Use column overrides when one table has multiple temporal semantics:

source:
  options:
    type_fidelity:
      temporal:
        offset_timestamp:
          mode: utc_instant
          malformed: fail
          columns:
            business_at:
              mode: fixed_timezone
              timezone: Europe/Moscow
            source_event_at:
              mode: preserve_offset
            raw_received_at:
              mode: preserve_text

The global policy is used for every offset-aware timestamp column unless a column-specific override exists. Overrides inherit global values unless they set their own mode, timezone, sql_server_timezone, or malformed.

Malformed values

malformed controls values that are declared as offset-aware timestamps but cannot be parsed at runtime.

Mode Behavior Recommended for
fail Stop before loading the bad row into target. Database sources and strict contracts
preserve_text Keep malformed values as text and plan the affected column as string/text. Dirty API/Kafka landing tables

The production default is fail. Use preserve_text only when the target table is explicitly a landing/audit table or when a downstream quarantine process handles dirty records.

Runtime flow

sequenceDiagram
    participant Source
    participant Processor as ETLProcessor
    participant Temporal as TemporalFidelityProjector
    participant Schema as SchemaEvolutionService
    participant Sink

    Source->>Processor: ExtractResult(artifact, schema)
    Processor->>Temporal: project payload by type_fidelity.temporal.offset_timestamp
    Temporal-->>Processor: projected artifact + generated companion schema
    Processor->>Schema: compare projected schema with target schema
    Schema->>Sink: safe ADD COLUMN for companion columns
    Processor->>Sink: load projected payload through staging/finalizer

The projector supports row-addressable and streaming artifacts:

  • InMemoryRowsArtifact: rows are transformed before load;
  • StreamingRowsArtifact: rows are transformed lazily during materialization;
  • file/native artifacts: source/sink native codecs own projection, so the runtime projector does not parse files in Python.

Target DDL behavior

dpone schema physical-plan and runtime physical design use the same policy.

Example:

source:
  type: postgres
  options:
    columns:
      - {name: occurred_at, type: timestamptz}
    type_fidelity:
      temporal:
        offset_timestamp:
          mode: fixed_timezone
          timezone: Europe/Moscow

sink:
  type: clickhouse
  table: {schema: landing, name: events}

For ClickHouse this plans:

`occurred_at` DateTime64(6, 'Europe/Moscow')

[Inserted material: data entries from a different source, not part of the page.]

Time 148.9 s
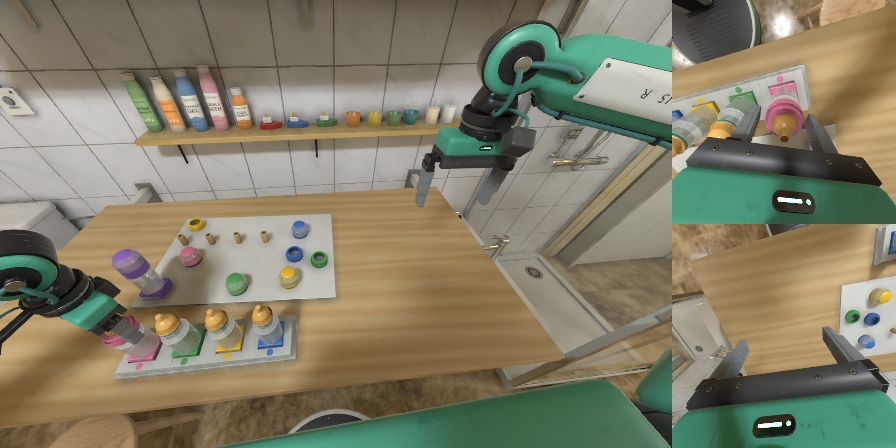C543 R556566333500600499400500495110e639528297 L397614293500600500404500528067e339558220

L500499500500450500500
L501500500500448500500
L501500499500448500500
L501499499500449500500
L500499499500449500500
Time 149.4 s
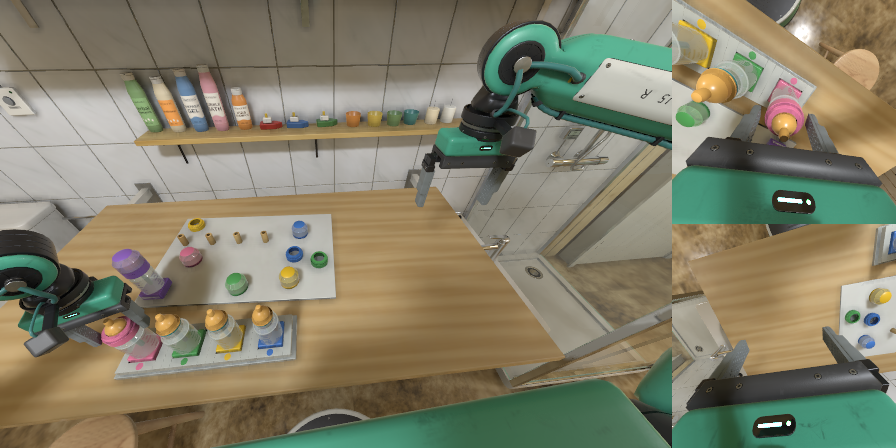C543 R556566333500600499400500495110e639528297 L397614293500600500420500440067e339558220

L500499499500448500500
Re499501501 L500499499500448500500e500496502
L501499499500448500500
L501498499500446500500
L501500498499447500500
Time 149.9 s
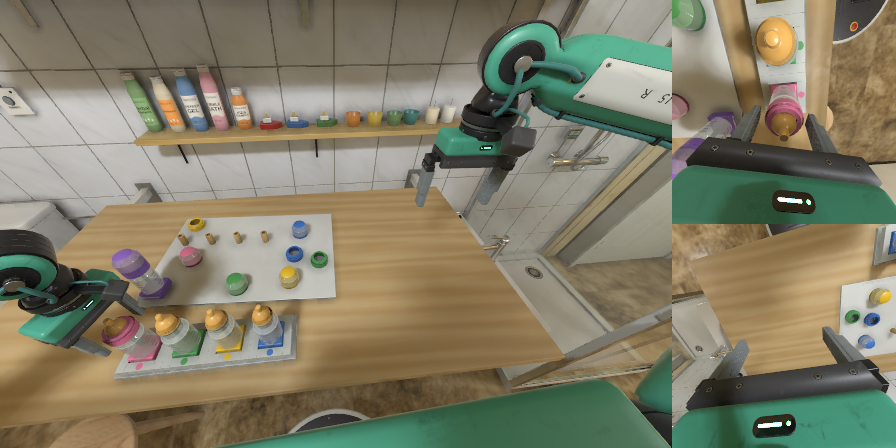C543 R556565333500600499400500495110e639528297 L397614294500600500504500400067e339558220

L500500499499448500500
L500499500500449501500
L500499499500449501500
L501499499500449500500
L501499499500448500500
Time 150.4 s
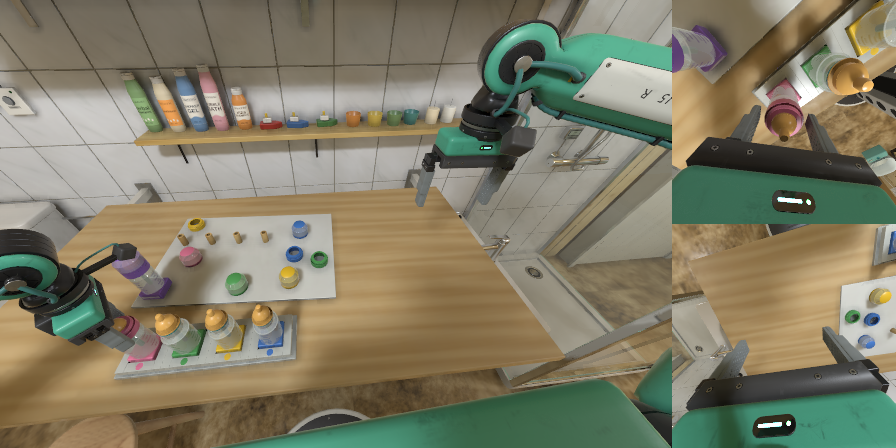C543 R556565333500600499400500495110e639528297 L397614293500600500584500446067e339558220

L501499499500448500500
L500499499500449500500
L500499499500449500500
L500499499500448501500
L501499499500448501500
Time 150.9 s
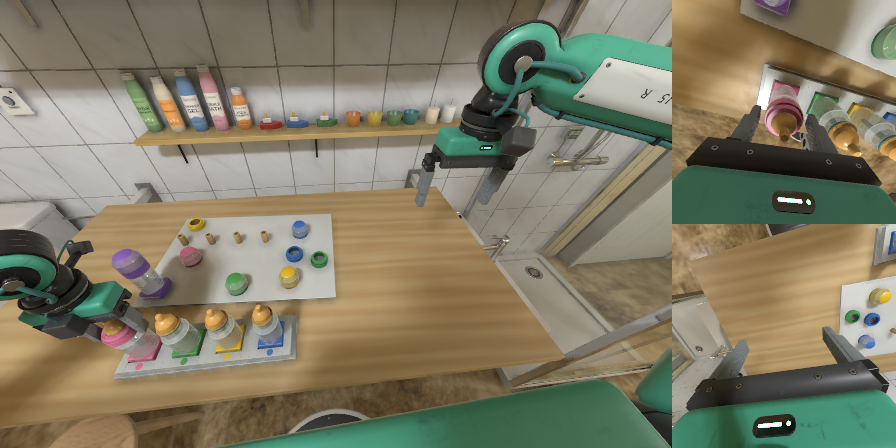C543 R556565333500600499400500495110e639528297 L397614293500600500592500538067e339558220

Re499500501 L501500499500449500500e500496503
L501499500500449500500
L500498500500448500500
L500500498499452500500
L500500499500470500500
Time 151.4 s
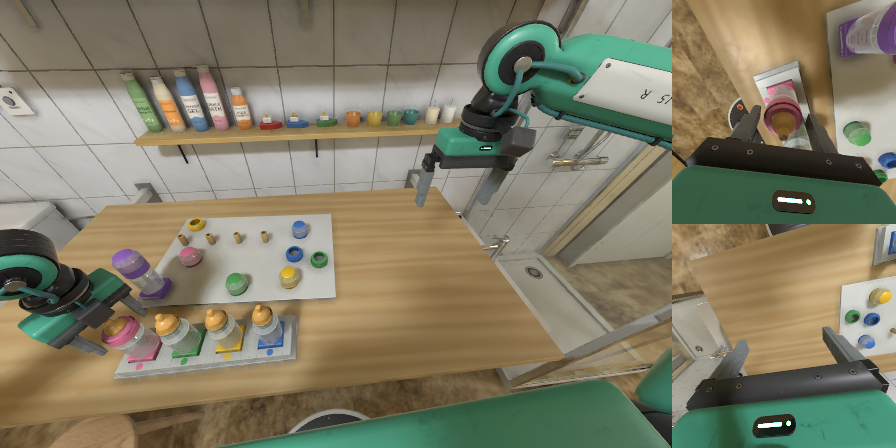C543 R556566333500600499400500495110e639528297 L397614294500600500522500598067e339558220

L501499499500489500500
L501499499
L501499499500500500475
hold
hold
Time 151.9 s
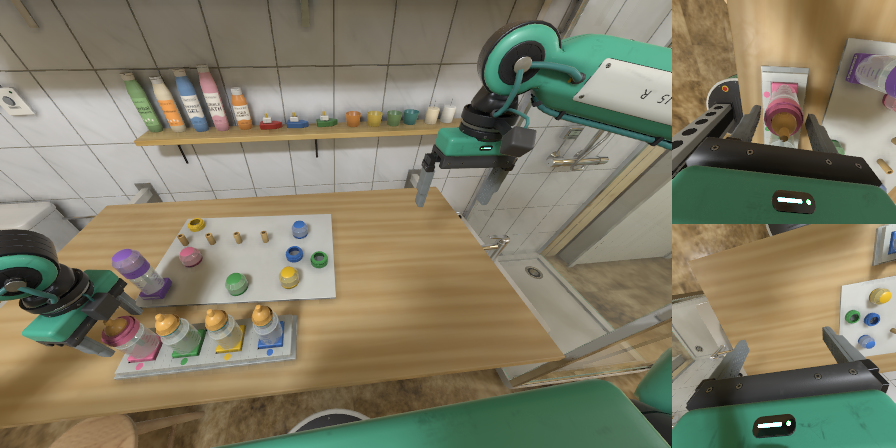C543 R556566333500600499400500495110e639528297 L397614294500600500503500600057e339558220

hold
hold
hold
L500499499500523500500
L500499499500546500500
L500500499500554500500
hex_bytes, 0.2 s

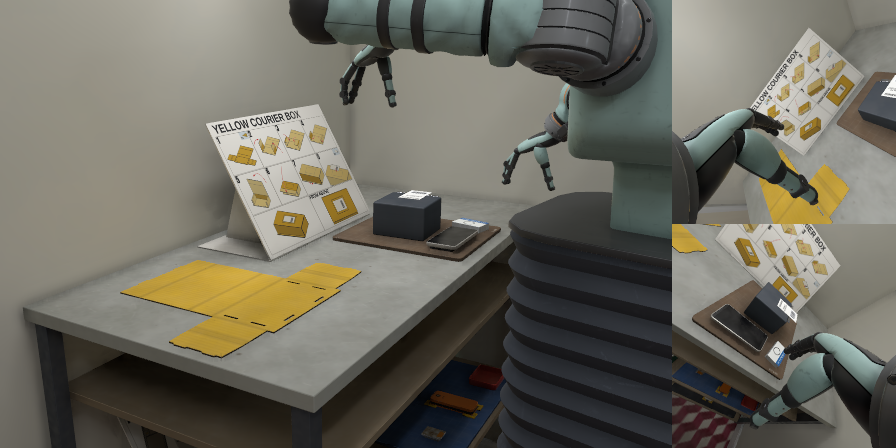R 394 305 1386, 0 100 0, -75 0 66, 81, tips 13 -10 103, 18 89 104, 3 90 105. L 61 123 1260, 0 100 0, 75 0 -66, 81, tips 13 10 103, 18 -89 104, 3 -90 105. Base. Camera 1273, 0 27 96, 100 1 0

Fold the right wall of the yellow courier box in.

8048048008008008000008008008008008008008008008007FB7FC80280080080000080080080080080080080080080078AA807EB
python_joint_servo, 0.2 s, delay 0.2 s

For preserve_text, target columns become string/text types. For preserve_offset, db targets keep a timestamp-compatible target type and add the framework companion column when schema evolution is enabled. If malformed: preserve_text is configured for a column, the planner treats that column as string/text because valid and invalid values would otherwise share one physical column.

Schema evolution guardrails

__dpone__* is reserved for framework-generated columns. User source columns that start with __dpone__ fail by default.

The temporal companion family is explicitly allowed:

__dpone__tz_offset_minutes__<column>

The companion column is added through normal staging-first schema evolution. If it already exists with an incompatible type, the load fails before data is written. If schema evolution is disabled, pre-create the companion column or use utc_instant, fixed_timezone, or preserve_text.

Typed reconciliation

Typed reconciliation compares offset-aware timestamps through canonical values:

  • utc_instant: compares the UTC instant;
  • fixed_timezone: compares the instant converted to the configured timezone;
  • preserve_offset: compares UTC instant and source offset minutes;
  • preserve_text: compares the preserved textual representation.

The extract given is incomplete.